London School of Economics
Die London School of Economics and Political Science (LSE) versteht sich als Ausbildungsstätte der globalen Elite. Unbestritten ist die Weltklasse der LSE in den Sozialwissenschaften und als intellektuelle Ideenschmiede. Manager-Ausbildung im engeren Sinne betreibt die LSE allerdings nicht.

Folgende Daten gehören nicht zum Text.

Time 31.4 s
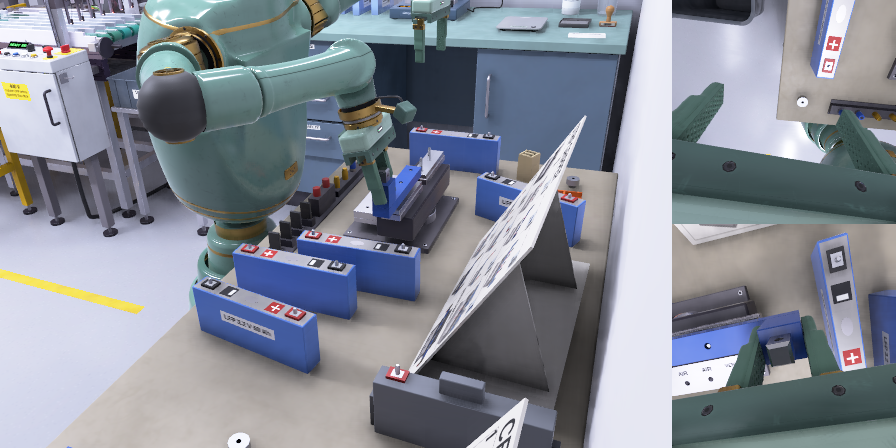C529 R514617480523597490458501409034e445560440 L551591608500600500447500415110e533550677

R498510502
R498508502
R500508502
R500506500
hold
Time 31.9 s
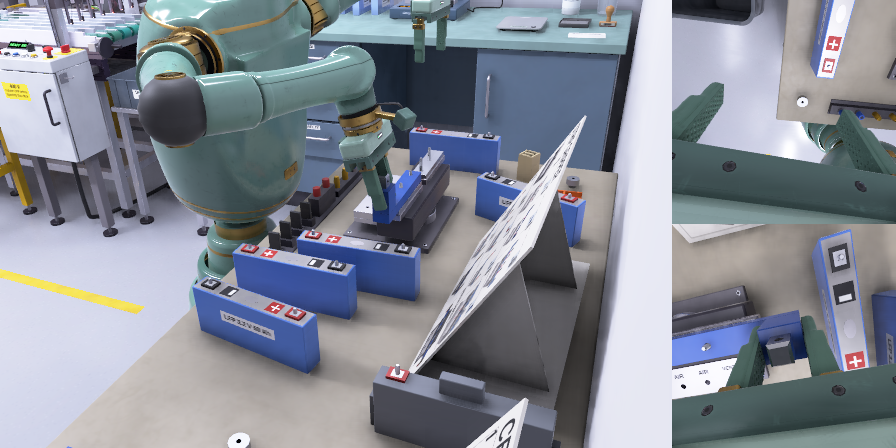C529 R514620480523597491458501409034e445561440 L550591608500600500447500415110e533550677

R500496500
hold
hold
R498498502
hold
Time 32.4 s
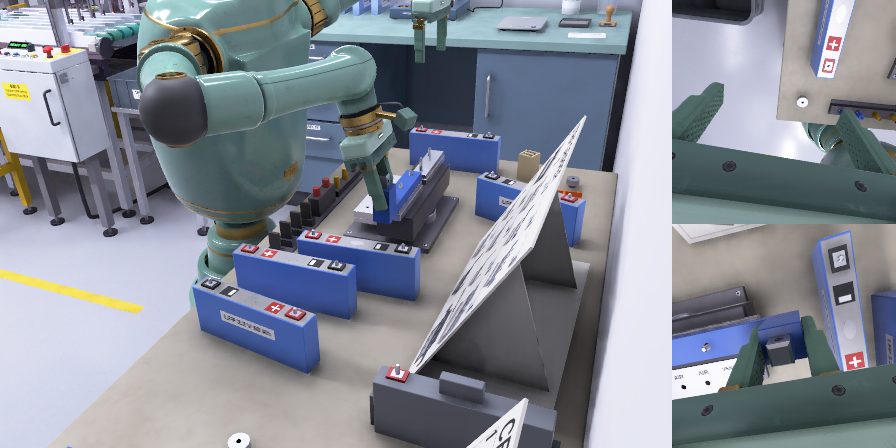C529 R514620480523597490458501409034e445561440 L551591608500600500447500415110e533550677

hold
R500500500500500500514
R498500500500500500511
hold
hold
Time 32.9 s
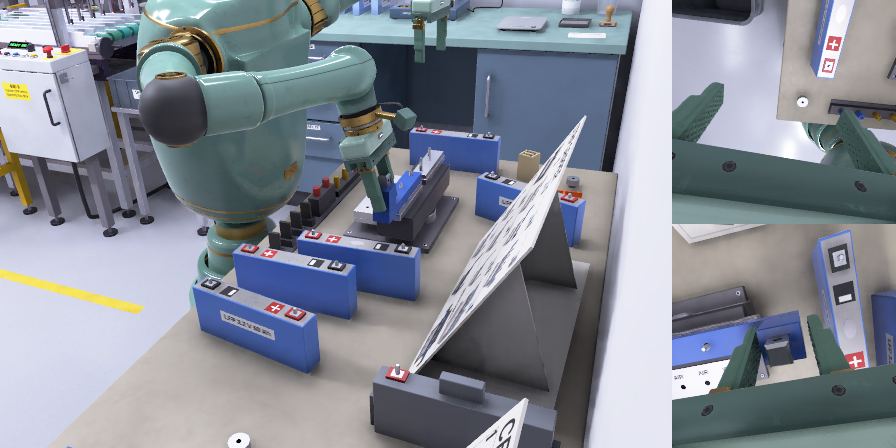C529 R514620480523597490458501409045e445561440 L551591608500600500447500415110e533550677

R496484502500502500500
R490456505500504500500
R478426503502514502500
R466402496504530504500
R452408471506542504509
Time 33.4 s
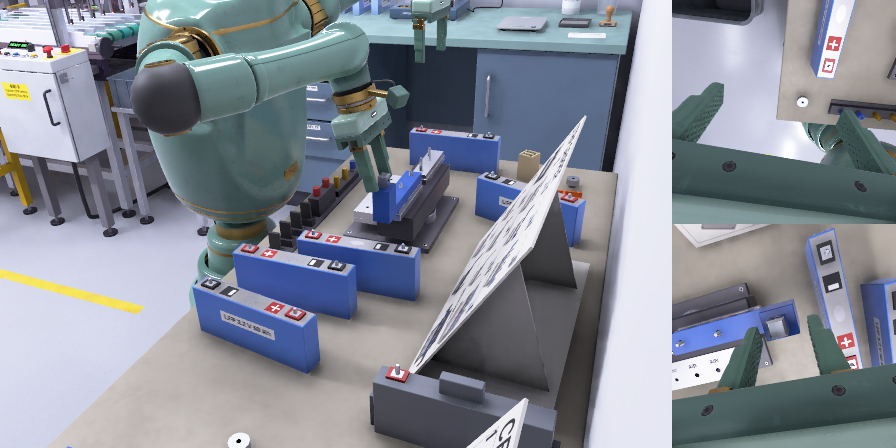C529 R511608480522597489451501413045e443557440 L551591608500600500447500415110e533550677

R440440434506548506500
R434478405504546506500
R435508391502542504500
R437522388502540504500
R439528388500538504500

Eine Ausnahme stellt der berufsbegleitende MBA, den die LSE zusammen mit der Pariser Business School HEC und der Stern School of Business in New York (NYU) seit einigen Jahren anbietet. Dieses "Trium MBA" genannte Programm führt die Teilnehmer auch nach Shanghai und in eine südamerikanische Metropole. Spöttisch kann man es auch als Jet Set-MBA für zeitknappe Menschen bezeichnen: Der "Trium MBA" nimmt nur 10 Präsenzwochen über einen Zeitraum von 16 Monaten ein.
University of Chicago
Die University of Chicago Graduate School of Business ist eine der allerbesten Business Schools in den USA. Seit einigen Jahren bietet sie ihren berufsbegleitenden Executive MBA auch in Europa an; zuerst mit einem eigenen Campus in Europa, nun in London. Das sich über 21 Monate erstreckende Programm umfasst 15 Präsenzwochen, davon 13 in London, zwei in Chicago und eine in Singapur. www.chicagogsb.edu n Henley Management College. Henley gehörte seit Jahren zu den in Deutschland aktivsten britischen MBA-Anbietern. Gegenwärtig macht die Schule eine Transformation durch. Ausgang offen.